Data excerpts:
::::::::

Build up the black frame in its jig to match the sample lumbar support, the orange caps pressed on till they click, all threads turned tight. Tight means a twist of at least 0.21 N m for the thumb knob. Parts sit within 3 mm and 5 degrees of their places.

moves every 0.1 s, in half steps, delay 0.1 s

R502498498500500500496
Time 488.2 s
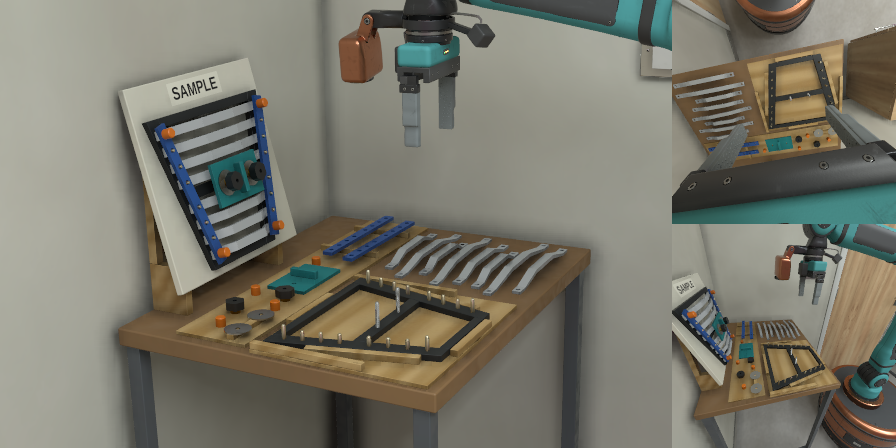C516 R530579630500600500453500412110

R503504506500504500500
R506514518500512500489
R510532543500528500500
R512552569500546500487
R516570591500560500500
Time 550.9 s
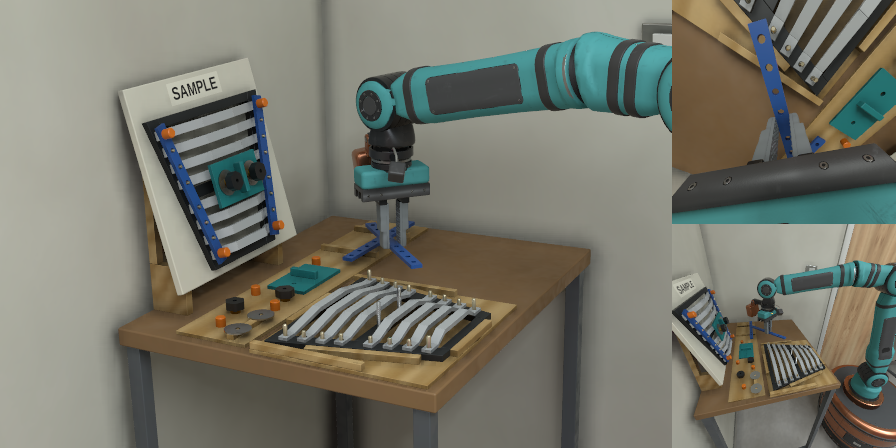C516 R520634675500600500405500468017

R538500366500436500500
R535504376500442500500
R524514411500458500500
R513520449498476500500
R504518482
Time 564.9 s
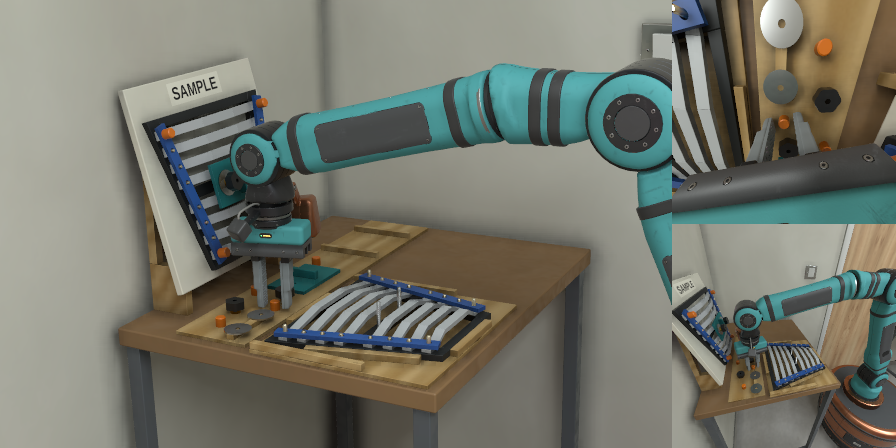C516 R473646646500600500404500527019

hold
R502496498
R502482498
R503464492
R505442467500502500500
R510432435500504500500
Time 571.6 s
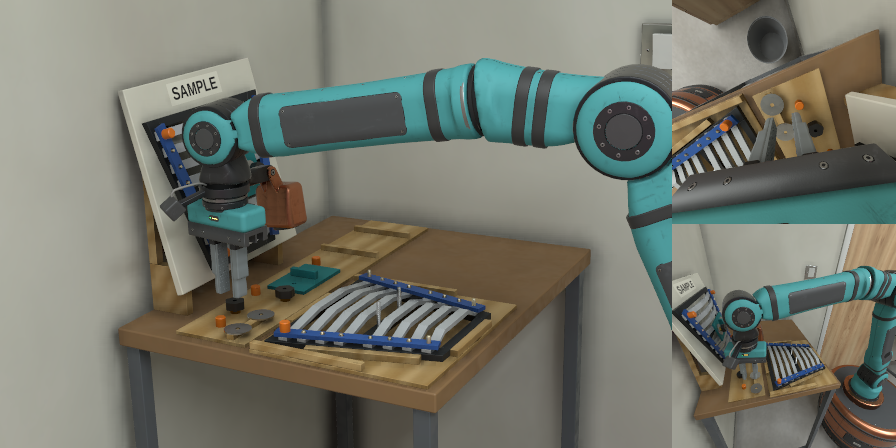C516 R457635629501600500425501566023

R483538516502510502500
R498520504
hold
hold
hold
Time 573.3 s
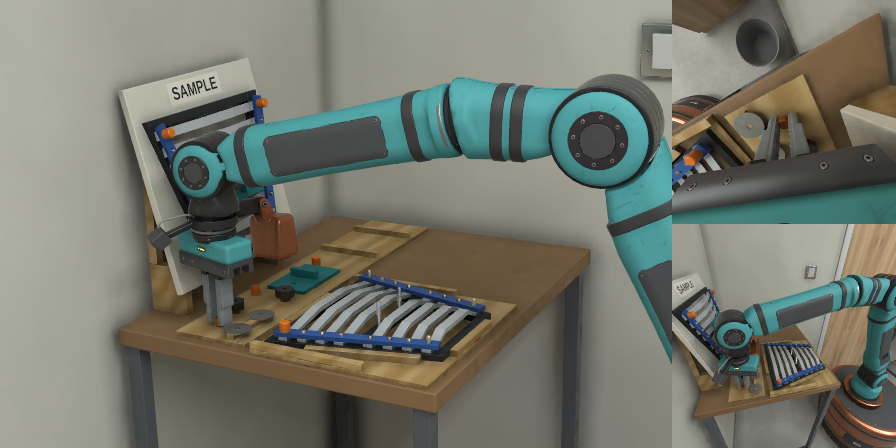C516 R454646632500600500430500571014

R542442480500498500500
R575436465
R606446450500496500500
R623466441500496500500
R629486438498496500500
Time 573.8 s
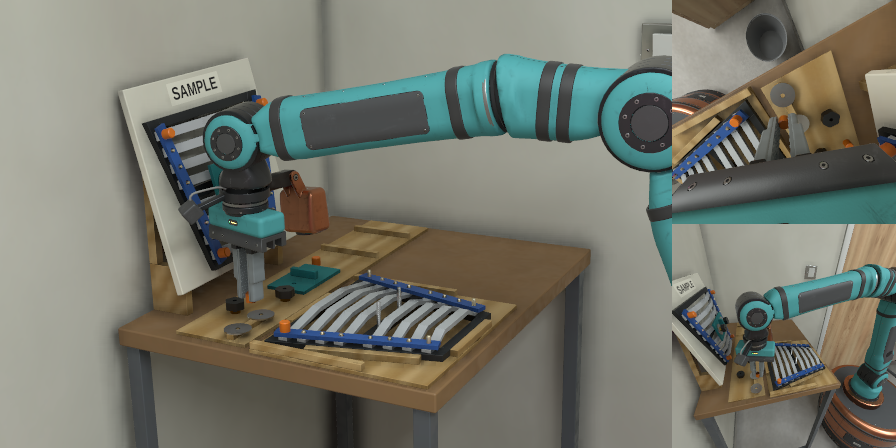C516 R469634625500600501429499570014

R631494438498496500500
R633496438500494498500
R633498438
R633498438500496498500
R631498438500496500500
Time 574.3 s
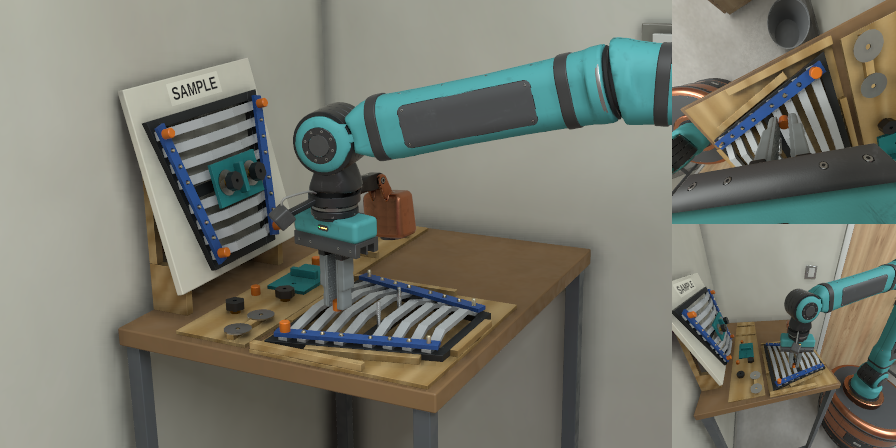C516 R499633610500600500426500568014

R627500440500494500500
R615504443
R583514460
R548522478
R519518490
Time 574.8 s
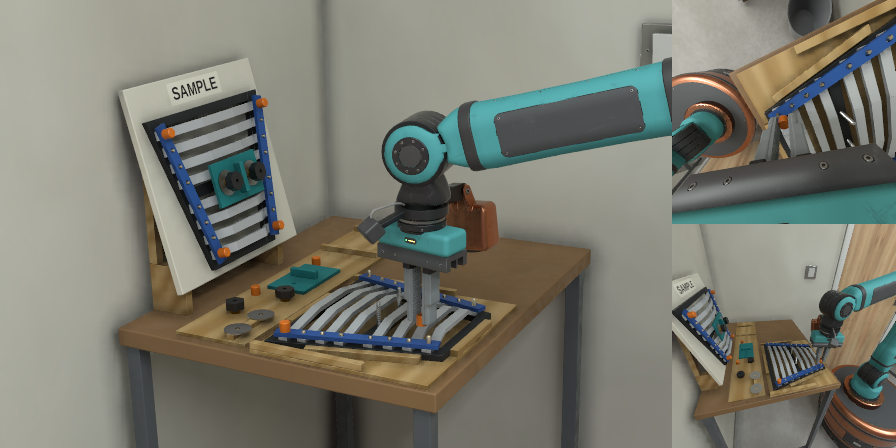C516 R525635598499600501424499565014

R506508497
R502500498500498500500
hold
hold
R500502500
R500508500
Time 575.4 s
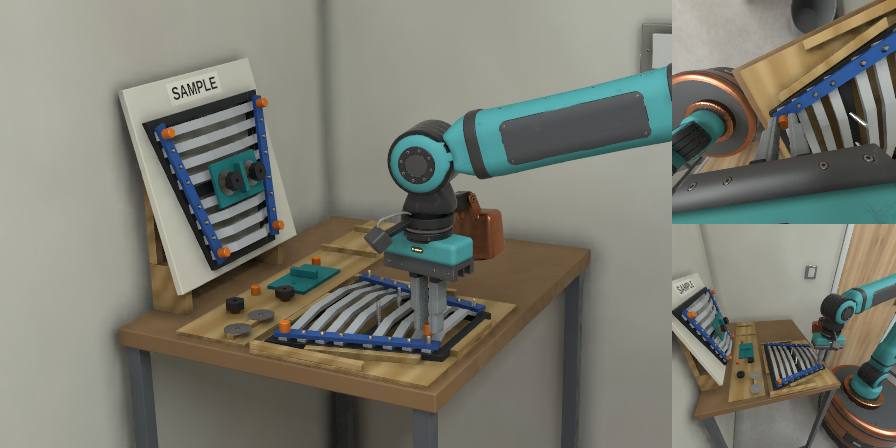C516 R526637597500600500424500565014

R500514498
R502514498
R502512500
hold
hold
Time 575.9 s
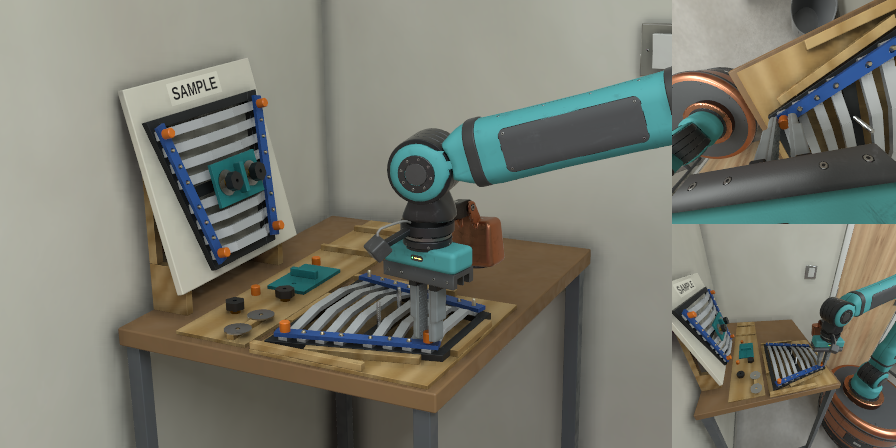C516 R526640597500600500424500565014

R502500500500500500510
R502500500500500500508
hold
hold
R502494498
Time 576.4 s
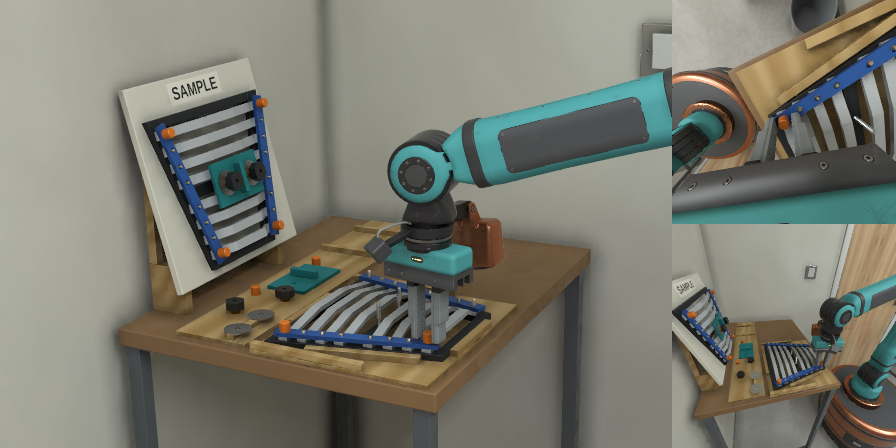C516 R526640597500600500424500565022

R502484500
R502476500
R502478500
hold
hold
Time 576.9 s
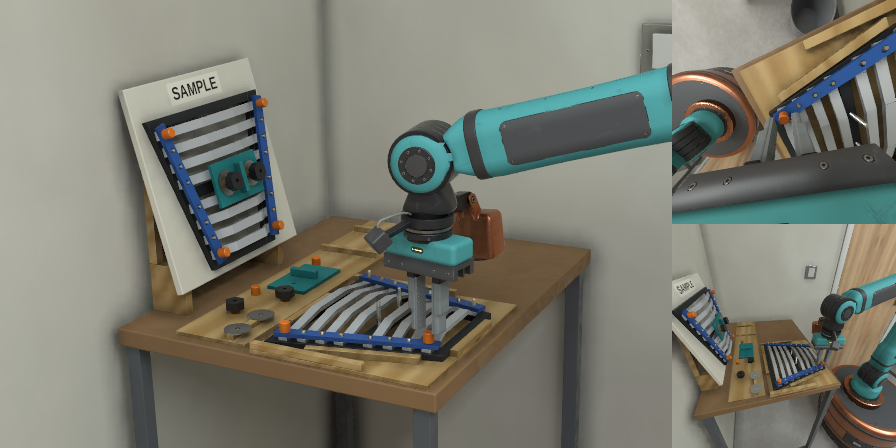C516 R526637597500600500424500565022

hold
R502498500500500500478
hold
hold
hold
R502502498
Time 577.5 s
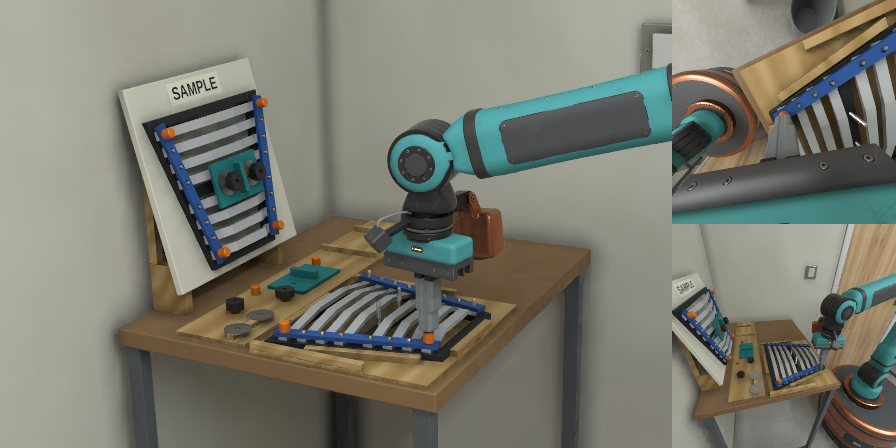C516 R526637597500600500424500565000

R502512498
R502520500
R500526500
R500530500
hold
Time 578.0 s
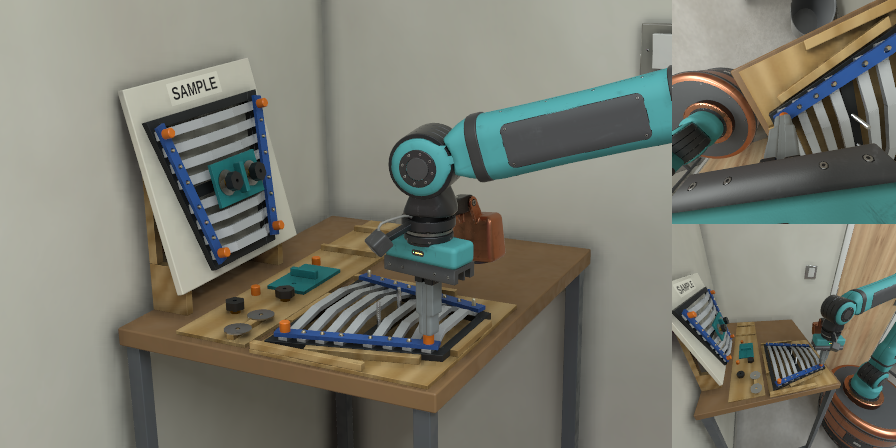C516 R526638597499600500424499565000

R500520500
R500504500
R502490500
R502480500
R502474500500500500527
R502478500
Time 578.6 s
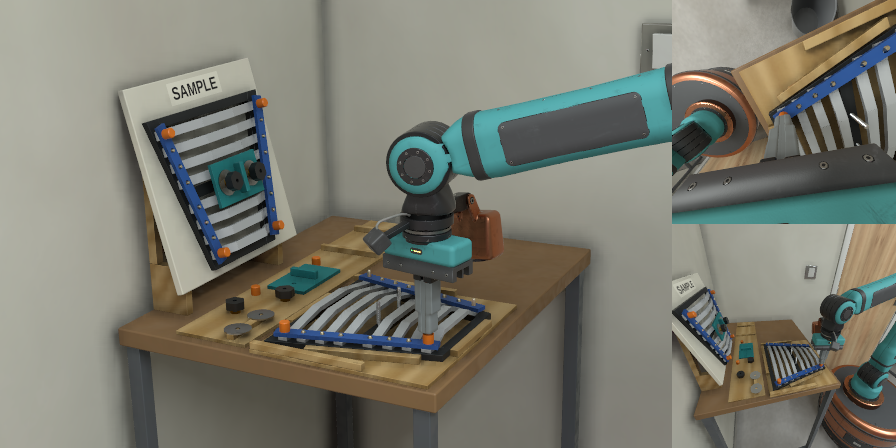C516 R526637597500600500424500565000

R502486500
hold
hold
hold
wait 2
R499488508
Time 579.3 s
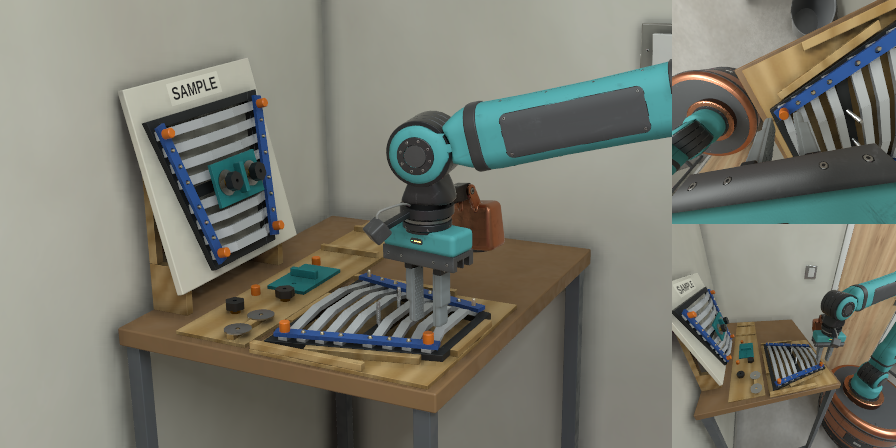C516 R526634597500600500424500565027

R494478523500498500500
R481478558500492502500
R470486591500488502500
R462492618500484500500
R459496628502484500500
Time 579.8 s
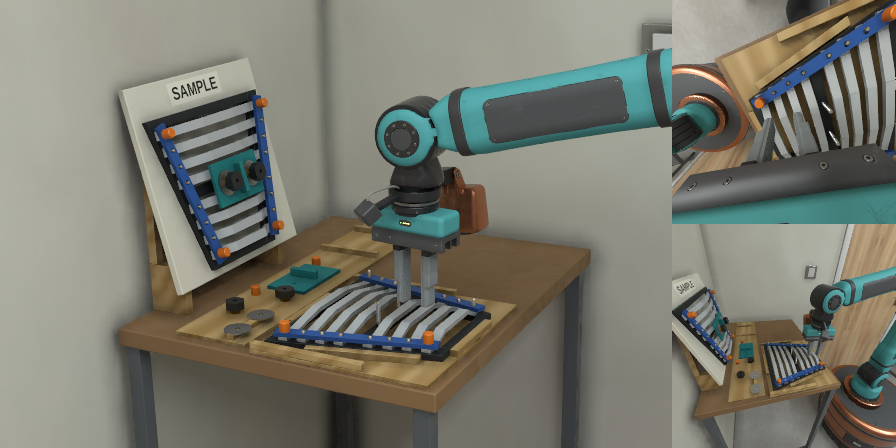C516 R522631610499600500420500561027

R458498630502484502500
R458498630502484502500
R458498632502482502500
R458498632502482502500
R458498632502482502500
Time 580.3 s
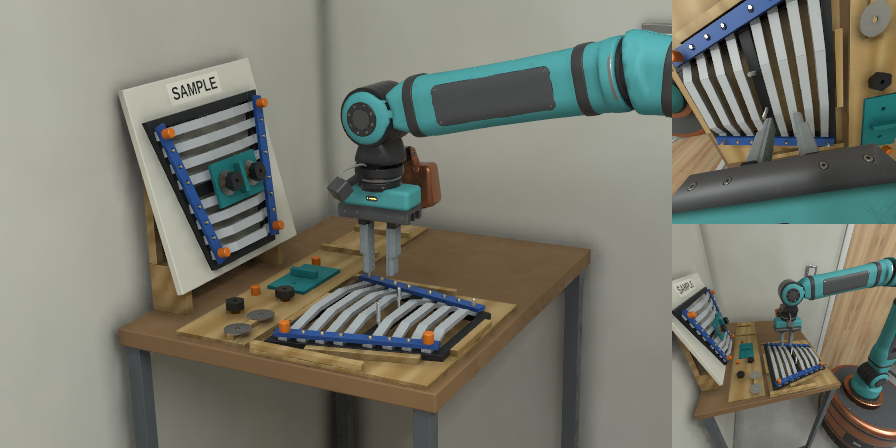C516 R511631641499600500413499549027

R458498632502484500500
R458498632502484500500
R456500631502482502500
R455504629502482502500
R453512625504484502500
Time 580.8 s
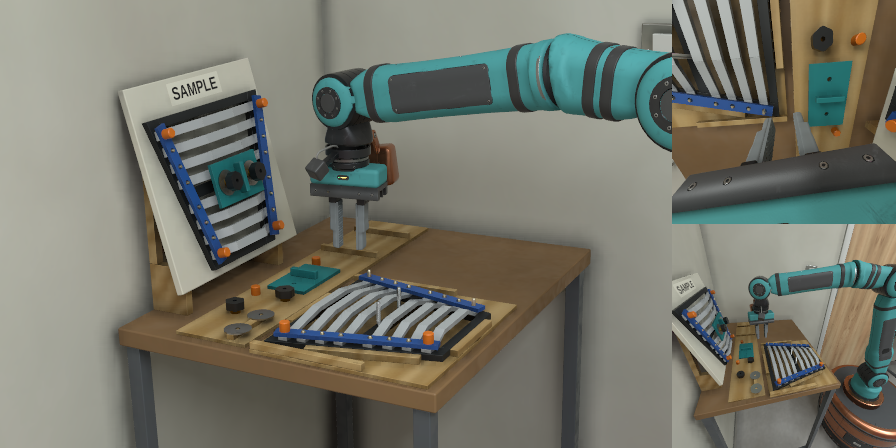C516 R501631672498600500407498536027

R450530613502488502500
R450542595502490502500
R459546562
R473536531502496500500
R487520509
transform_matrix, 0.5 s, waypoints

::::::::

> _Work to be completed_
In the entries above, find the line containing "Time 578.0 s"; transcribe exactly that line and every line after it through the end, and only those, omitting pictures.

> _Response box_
Time 578.0 s
C516 R526638597499600500424499565000

R500520500
R500504500
R502490500
R502480500
R502474500500500500527
R502478500
Time 578.6 s
C516 R526637597500600500424500565000

R502486500
hold
hold
hold
wait 2
R499488508
Time 579.3 s
C516 R526634597500600500424500565027

R494478523500498500500
R481478558500492502500
R470486591500488502500
R462492618500484500500
R459496628502484500500
Time 579.8 s
C516 R522631610499600500420500561027

R458498630502484502500
R458498630502484502500
R458498632502482502500
R458498632502482502500
R458498632502482502500
Time 580.3 s
C516 R511631641499600500413499549027

R458498632502484500500
R458498632502484500500
R456500631502482502500
R455504629502482502500
R453512625504484502500
Time 580.8 s
C516 R501631672498600500407498536027

R450530613502488502500
R450542595502490502500
R459546562
R473536531502496500500
R487520509
transform_matrix, 0.5 s, waypoints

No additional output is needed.